Inv. steel	3A	No. 3	5.5	1030	7	G	G	G
Inv. steel	3C		8.0	1030	8	G	G	G
Comp. steel	3D		10.0	1050	10	P	P	G
Comp. steel	3E		7.5	950	7	G	G	G	Non-recrystal.
Comp. steel	3F		8.0	1150	10	P	P	G
Comp. steel	3G		7.0	1050	3	P	P	G
Inv. steel	8A	No. 8	5.5	1070	10	G	G	G
Inv. steel	8B		8.5	1070	10	G	G	G
Comp. steel	3D		10.0	1050	10	P	P	G
Comp. steel	3E		7.5	950	7	G	G	G	Non-recrystal.
Comp. steel	3F		8.0	1150	10	P	P	G
Comp. steel	3G		6.0	1050	3	P	P	G
Inv. steel	9A	No. 9	6.5	1030	10	G	G	G
Inv. steel	9B		7.5	1050	8	G	G	G
Comp. steel	9C		9.5	1070	10	P	P	G
Comp. steel	9D		7.5	950	7	G	G	G	Non-recrystal
Comp. steel	9E		8.0	1150	10	P	P	G
Comp. steel	9F		6.5	1050	3	P	P	G

INDUSTRIAL APPLICABILITY

As clear from the above explanation, according to the stainless steel hot rolled sheet and steel strip of the present invention, the corrosion resistance is excellent, the toughness is excellent, and even if working at 0° C., there is resistance to cracking, so the material yield is good and stainless steel sheet which is excellent in part manufacturability can be produced. That is, by applying the material to which the present invention is applied to particularly exhaust system parts of automobiles and motorcycles, parts with long service lives can be manufactured at a low cost and therefore the contribution to society can be raised. That is, the present invention is extremely beneficial in industry.

Claims (9)

The invention claimed is:

1. A hot rolled ferritic stainless steel sheet comprising, by mass %,

C: 0.015% or less,

Si: 0.01 to 0.4%,

Mn: 0.01 to 0.8%,

P: 0.04% or less,

S: 0.01% or less,

Cr: 14.0 to less than 18.0%,

Ni: 0.05 to 0.3%,

Nb: 0.35 to 0.6%,

Ti: 0.05% or less,

N: 0.020% or less,

Al: 0.10% or less,

B: 0.0002 to 0.0020%,

Sn: 0.005 to 0.1%, and

a balance of Fe and unavoidable impurities,

wherein the contents of Nb, C, and N satisfy

Nb/(C+N)≥16,

a Charpy impact value at 0° C. of the steel sheet is 10 J/cm² or more, and

a thickness of the steel sheet is 5.5 to 9.0 mm.

2. The hot rolled ferritic stainless steel sheet according to claim 1, further comprising, by mass %, one or more of Mo: 1.5% or less, Cu: 0.05 to 1.5%, V: 1% or less, and W: 1% or less.

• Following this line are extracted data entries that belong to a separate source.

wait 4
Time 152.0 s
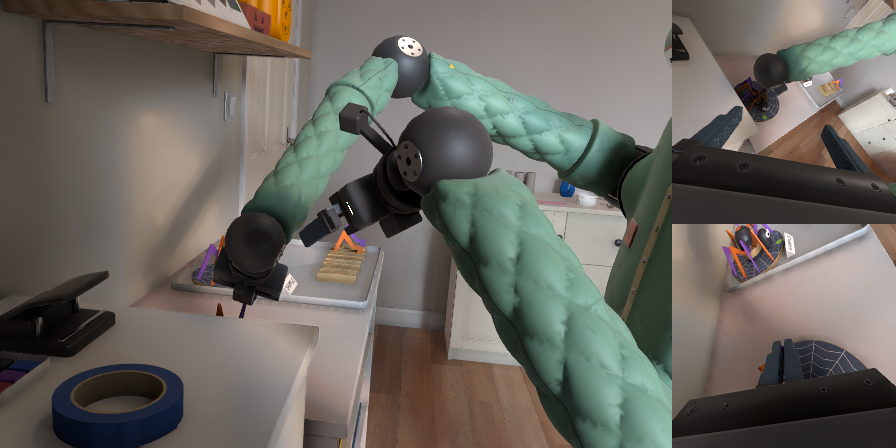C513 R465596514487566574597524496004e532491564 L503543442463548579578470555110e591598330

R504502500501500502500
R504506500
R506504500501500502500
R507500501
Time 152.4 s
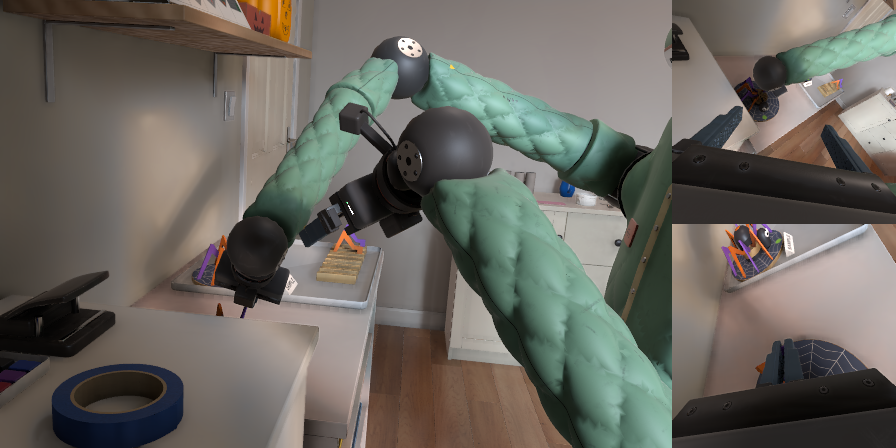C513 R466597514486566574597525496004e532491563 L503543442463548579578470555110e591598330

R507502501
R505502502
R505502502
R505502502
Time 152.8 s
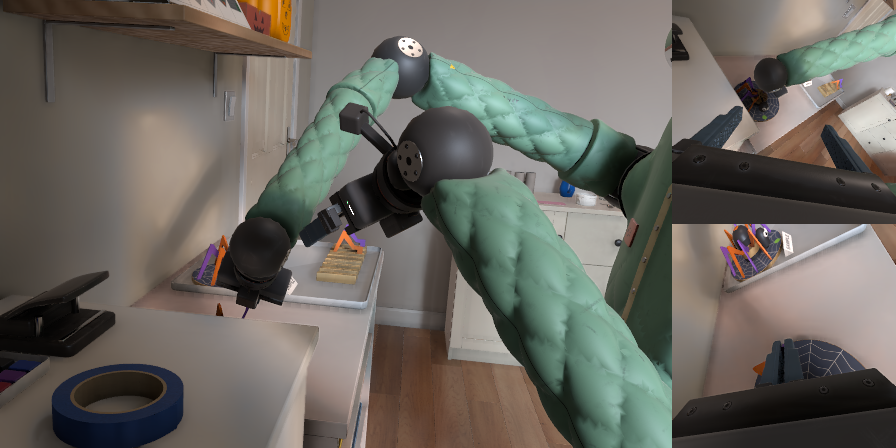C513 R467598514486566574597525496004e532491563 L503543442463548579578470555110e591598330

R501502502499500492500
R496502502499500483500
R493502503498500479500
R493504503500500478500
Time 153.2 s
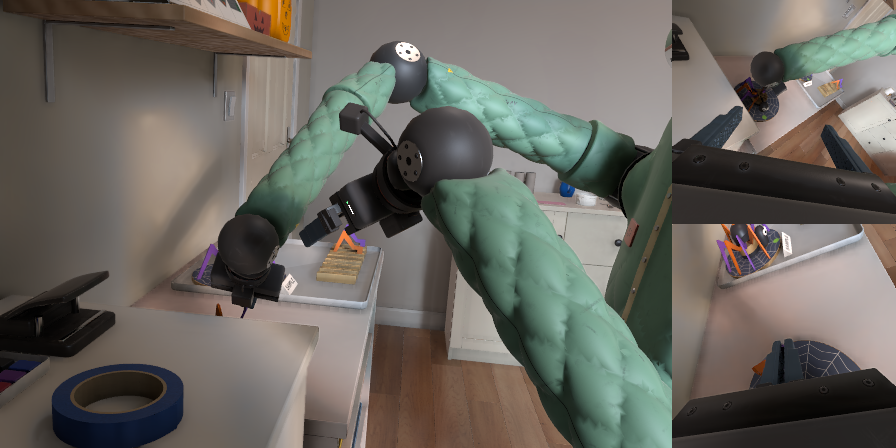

3. A ferritic stainless steel strip comprised of the hot rolled ferritic stainless steel sheet according to claim 2.

4. A ferritic stainless steel sheet for automobile flange use comprised of the hot rolled ferritic stainless steel sheet according to claim 2.

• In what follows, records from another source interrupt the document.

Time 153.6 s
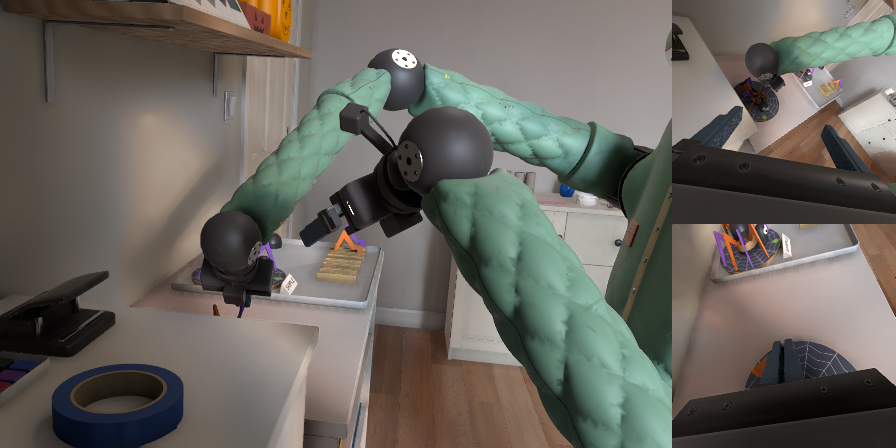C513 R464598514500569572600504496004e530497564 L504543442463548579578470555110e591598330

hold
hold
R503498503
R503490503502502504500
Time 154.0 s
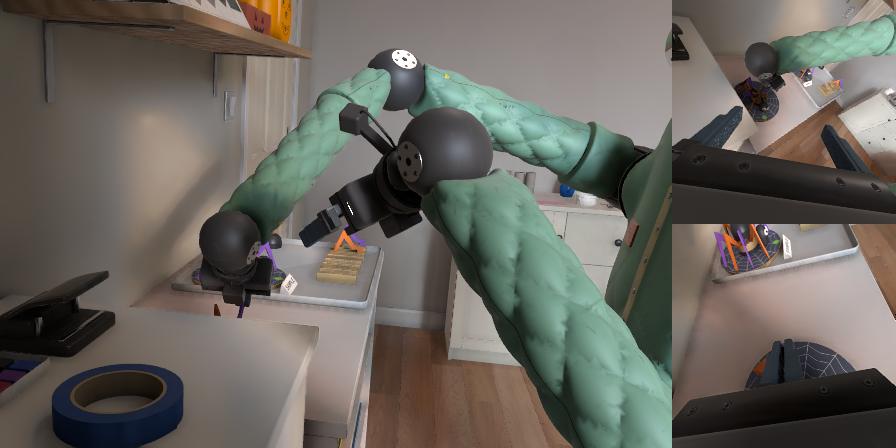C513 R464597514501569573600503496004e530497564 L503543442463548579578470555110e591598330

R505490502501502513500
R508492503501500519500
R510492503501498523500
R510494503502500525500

5. A method of production of the hot rolled ferritic stainless steel sheet according to claim 1, comprising melting, casting, hot rolling, annealing, and pickling, wherein an annealing temperature in the annealing process is 1000° C. to 1100° C., and a cooling speed from 800° C. to 400° C. in a subsequent cooling process is 5° C./sec or more.

6. A ferritic stainless steel strip comprised of the hot rolled ferritic stainless steel sheet according to claim 1.

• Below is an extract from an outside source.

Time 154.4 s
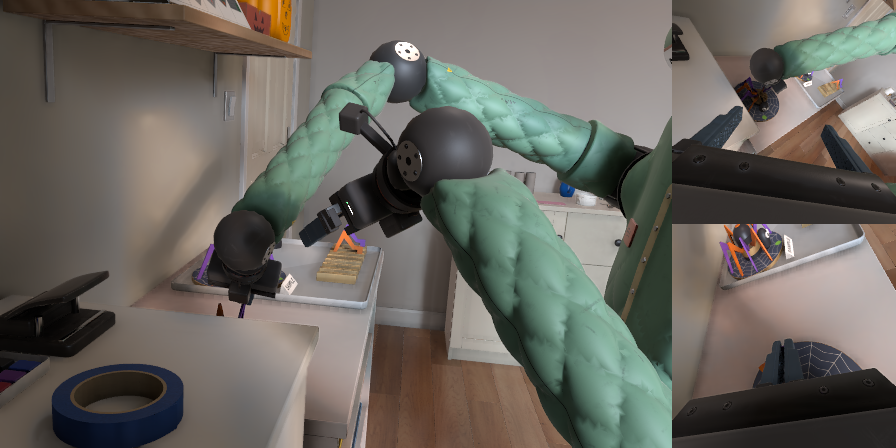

7. A ferritic stainless steel sheet for automobile flange use comprised of the ferritic stainless steel strip according to claim 6.

8. A ferritic stainless steel sheet for automobile flange use comprised of the hot rolled ferritic stainless steel sheet according to claim 1.

9. A method of production of the hot rolled ferritic stainless steel sheet according to claim 2, comprising melting, casting, hot rolling, annealing, and pickling, wherein an annealing temperature in the annealing process is 1000° C. to 1100° C., and a cooling speed from 800° C. to 400° C. in a subsequent cooling process is 5° C./sec or more.